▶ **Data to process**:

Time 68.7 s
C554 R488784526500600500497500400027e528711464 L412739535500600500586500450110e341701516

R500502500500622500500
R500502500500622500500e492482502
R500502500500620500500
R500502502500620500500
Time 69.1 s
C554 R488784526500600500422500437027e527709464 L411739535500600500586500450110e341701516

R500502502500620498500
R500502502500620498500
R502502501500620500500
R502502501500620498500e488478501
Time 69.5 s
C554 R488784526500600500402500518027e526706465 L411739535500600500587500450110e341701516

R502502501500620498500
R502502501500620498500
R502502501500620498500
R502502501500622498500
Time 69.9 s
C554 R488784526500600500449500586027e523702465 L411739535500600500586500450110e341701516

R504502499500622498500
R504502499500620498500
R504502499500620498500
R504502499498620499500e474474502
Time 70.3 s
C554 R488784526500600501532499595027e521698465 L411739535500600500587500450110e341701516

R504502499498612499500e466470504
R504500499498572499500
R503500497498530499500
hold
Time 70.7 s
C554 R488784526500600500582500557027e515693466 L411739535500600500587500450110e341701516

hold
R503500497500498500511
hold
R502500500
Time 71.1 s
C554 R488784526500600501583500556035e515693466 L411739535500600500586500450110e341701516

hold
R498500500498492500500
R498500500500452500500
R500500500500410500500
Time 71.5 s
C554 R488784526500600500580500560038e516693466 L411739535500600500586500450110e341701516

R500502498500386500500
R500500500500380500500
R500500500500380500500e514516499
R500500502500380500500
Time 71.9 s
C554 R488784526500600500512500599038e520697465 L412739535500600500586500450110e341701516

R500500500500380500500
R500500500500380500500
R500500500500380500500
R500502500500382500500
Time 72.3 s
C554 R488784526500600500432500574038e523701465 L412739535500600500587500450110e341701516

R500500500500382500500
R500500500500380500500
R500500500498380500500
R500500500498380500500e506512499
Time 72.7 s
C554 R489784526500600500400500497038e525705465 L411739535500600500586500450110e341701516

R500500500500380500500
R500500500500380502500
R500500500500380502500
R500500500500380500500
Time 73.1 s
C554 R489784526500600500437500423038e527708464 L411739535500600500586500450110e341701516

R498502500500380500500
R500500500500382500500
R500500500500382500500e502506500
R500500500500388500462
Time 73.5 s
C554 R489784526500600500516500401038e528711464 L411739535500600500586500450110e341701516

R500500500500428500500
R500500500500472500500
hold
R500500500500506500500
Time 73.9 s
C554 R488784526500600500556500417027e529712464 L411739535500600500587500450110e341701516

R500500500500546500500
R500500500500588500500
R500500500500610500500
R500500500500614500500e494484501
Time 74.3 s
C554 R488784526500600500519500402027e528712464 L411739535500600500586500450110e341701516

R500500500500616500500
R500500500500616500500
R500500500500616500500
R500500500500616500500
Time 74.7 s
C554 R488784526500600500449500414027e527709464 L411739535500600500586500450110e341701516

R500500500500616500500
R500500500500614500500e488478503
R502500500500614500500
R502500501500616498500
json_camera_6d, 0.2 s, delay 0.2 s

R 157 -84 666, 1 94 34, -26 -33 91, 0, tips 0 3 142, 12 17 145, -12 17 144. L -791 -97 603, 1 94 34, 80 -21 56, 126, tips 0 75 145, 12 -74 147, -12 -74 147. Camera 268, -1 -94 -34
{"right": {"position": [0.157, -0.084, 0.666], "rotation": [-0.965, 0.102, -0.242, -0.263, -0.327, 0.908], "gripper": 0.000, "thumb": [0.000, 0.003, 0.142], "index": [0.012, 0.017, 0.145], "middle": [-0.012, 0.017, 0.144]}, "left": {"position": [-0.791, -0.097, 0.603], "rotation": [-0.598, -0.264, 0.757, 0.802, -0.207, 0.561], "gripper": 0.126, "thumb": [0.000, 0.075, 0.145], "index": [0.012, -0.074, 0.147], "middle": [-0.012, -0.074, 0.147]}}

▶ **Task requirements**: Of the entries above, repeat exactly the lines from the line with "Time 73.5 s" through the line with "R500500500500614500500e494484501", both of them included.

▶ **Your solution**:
Time 73.5 s
C554 R489784526500600500516500401038e528711464 L411739535500600500586500450110e341701516

R500500500500428500500
R500500500500472500500
hold
R500500500500506500500
Time 73.9 s
C554 R488784526500600500556500417027e529712464 L411739535500600500587500450110e341701516

R500500500500546500500
R500500500500588500500
R500500500500610500500
R500500500500614500500e494484501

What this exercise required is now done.